There are two levels of data editing—micro- and macro-editing.

Micro-editing corrects the data at the record level. This process detects errors in data through checks of the individual data records. The intent at this point is to determine the consistency of the data and correct the individual data records.

Macro-editing also detects errors in data, but does this through the analysis of aggregate data (totals). The data are compared with data from other surveys, administrative files, or earlier versions of the same data.
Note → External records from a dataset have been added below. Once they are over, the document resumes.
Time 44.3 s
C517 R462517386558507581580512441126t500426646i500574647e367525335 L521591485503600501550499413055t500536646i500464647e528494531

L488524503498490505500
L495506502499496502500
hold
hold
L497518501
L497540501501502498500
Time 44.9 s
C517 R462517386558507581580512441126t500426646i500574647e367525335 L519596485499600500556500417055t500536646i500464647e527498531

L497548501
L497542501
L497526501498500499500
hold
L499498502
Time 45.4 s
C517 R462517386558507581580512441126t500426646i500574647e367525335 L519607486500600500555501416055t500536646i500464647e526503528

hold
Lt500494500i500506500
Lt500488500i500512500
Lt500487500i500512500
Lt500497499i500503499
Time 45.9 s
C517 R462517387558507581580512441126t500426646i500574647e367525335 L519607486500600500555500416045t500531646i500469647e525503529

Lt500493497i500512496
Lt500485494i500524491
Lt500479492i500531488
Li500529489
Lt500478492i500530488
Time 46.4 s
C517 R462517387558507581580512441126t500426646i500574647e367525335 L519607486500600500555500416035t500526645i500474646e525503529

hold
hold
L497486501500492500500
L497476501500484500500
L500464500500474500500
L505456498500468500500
This process determines the compatibility of data.

We might ask the question "Why are there errors in our files?" There are several situations where errors can be introduced into the data, and the following list gives some of them:

  • A respondent could have misunderstood a question.
  • A respondent or an interviewer could have checked the wrong response.
  • An interviewer could have miscoded or misunderstood a written response.
  • An interviewer could have forgotten to ask a question or record the answer.
  • A respondent could have provided inaccurate responses.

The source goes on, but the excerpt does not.